Minutes of the November meeting show policymakers ticking off a series of issues, including a tightening of financial conditions, global risks, “and some signs of slowing in interest-sensitive sectors,” that had begun weighing on their view of the economy.


An expected December rate increase was further cemented into place. But Fed officials also indicated a potential shift in tone about the future.


A few participants who agreed further rate increases were likely to be warranted also “expressed uncertainty about the timing” as Fed officials discussed how to communicate a possible change in their approach to any further hikes.


“Participants also commented on how the Committee’s communications in its post-meeting statement might need to be revised at coming meetings, particularly the language referring to the Committee’s expectations for ‘further gradual increases’ in the target range for the federal funds rate,” the minutes said.

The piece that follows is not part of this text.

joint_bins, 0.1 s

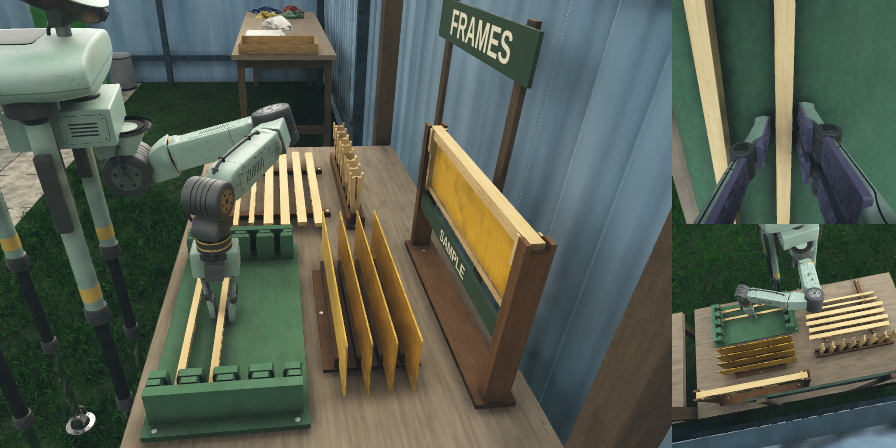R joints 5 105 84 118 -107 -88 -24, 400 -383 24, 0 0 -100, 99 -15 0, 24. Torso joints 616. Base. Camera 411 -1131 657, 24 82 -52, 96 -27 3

“Many participants indicated that it might be appropriate at some upcoming meetings to begin to transition to statement language that placed greater emphasis on the evaluation of incoming data in assessing the economic and policy outlook; such a change would help to convey the Committee’s flexible approach in responding to changing economic circumstances.”


Stock markets turned higher after release of the Fed minutes, continuing a rally begun on Wednesday when Fed chair Jerome Powell seemed to signal a possible shift in tone.


The need for “further gradual rate increases” as appropriate to keep the current recovery on track has been a staple of recent Fed policy statements as the central bank nudged rates back towards more normal levels after a decade near zero. Its removal would flag a possible pause in roughly quarterly hikes that had been expected to continue through 2019.


The possible policy shift occurred at a meeting at which the Fed also resumed debate on how best to manage short-term interest rates in the future, a decision that could influence the final target size of the Fed’s still-massive balance sheet. Fed staff research and a survey of bank executives indicated that the demand for reserves had changed in the years since the crisis, complicated by new liquidity and other regulations.